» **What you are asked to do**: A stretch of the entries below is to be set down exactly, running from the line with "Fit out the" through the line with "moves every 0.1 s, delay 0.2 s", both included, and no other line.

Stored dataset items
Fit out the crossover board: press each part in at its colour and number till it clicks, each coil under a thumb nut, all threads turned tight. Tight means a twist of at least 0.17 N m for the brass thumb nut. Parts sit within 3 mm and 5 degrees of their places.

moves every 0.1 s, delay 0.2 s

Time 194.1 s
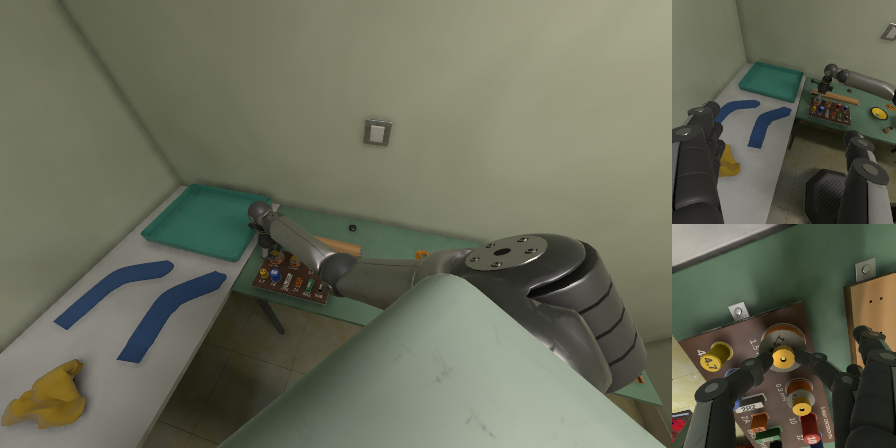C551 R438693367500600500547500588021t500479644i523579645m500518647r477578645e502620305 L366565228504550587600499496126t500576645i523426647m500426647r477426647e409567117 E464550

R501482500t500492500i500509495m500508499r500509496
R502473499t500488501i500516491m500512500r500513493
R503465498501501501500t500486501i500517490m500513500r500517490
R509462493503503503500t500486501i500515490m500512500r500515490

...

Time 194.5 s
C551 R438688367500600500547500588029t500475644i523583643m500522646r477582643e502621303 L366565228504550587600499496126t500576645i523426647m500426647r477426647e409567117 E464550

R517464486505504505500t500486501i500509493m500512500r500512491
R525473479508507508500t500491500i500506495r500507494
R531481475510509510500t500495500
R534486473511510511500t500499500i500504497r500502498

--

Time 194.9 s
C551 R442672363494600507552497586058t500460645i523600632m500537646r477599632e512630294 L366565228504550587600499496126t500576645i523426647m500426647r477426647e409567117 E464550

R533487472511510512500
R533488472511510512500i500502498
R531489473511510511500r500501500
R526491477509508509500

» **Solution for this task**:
Fit out the crossover board: press each part in at its colour and number till it clicks, each coil under a thumb nut, all threads turned tight. Tight means a twist of at least 0.17 N m for the brass thumb nut. Parts sit within 3 mm and 5 degrees of their places.

moves every 0.1 s, delay 0.2 s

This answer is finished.